Objectives: Antiarrhythmic administration is an important treatment for out-of-hospital cardiac arrest (OHCA) with a shockable rhythm, but a minimal amount is known about disparities in such antiarrhythmic practices. We sought to investigate the association between community race/ethnicity and prehospital antiarrhythmic administration for OHCA.

Methods: We conducted a retrospective study of a national prehospital database, National Emergency Medical Services Information System (NEMSIS), linked to Census data. We included OHCAs with a shockable rhythm from 2018 to 2021. We stratified patients based on majority (>50%) ZIP code race/ethnicity (non-Hispanic White (White), non-Hispanic Black (Black), and Hispanic/Latino). We then created two cohorts: (1) patients with a shockable rhythm at any point to study differences in antiarrhythmic administration rates, and (2) patients with an initial shockable rhythm to analyze differences in time to antiarrhythmic administration. For patients with a shockable rhythm at any point, we used logistic regressions to evaluate the association of community race to antiarrhythmic administration. For patients with an initial shockable rhythm, we compared the time from emergency medical services (EMS) dispatch to the first antiarrhythmic administration.

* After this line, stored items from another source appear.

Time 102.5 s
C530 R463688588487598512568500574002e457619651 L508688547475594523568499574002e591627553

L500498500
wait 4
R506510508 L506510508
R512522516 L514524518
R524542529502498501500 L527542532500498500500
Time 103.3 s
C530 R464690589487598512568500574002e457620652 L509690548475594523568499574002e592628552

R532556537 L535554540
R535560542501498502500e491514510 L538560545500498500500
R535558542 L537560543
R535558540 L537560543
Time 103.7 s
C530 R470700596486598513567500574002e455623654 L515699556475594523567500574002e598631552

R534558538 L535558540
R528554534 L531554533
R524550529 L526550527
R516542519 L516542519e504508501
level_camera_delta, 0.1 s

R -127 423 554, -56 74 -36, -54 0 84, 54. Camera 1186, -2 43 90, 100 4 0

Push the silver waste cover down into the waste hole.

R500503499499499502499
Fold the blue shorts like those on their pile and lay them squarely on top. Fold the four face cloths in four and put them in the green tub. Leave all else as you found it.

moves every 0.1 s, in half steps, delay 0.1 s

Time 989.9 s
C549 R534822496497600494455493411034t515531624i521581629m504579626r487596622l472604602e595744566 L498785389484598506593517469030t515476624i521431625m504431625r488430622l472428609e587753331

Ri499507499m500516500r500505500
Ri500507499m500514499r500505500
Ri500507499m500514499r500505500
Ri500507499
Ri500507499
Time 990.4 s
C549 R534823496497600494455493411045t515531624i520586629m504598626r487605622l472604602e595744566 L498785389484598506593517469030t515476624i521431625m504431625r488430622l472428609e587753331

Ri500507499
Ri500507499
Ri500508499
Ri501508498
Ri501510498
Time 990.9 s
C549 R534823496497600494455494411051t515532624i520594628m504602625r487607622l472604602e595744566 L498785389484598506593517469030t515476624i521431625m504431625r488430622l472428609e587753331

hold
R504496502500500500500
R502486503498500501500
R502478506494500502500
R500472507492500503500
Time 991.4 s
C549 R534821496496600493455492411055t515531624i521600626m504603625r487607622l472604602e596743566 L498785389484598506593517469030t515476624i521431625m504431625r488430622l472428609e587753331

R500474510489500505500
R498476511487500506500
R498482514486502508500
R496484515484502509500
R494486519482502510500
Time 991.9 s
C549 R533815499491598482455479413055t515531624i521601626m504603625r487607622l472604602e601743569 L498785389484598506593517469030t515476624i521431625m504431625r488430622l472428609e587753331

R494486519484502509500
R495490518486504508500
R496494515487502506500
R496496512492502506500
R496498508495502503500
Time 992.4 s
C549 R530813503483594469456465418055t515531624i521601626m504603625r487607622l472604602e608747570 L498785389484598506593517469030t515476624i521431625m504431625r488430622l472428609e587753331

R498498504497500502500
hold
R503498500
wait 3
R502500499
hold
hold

Results: Of 763,944 cardiac arrests, 311,499 had a shockable rhythm during the OHCA, and 237,838 had an initial shockable rhythm. For patients with a shockable rhythm at any point, majority White (33.0%) received antiarrhythmics at a higher rate than majority Black (28.9%; aOR 0.9, 95%CI 0.8-0.9) and majority Hispanic/Latino (27.8%; aOR 0.8 95%CI 0.7-0.8). For patients with an initial shockable rhythm, the time to antiarrhythmic for White (median 19.6 min, IQR 15.00-26.28 min) was lower than for Black (median 20.5 min, IQR 16.33-26.35 min,  < 0.01) but higher than Hispanic/Latino (median 18.0 min, IQR 14.33-23.42 min,  < 0.01).

Conclusions: While antiarrhythmic administration rate was lower for minority communities and time to antiarrhythmic was higher for Black OHCAs, time to antiarrhythmic administration was lower for Hispanic/Latino OHCAs.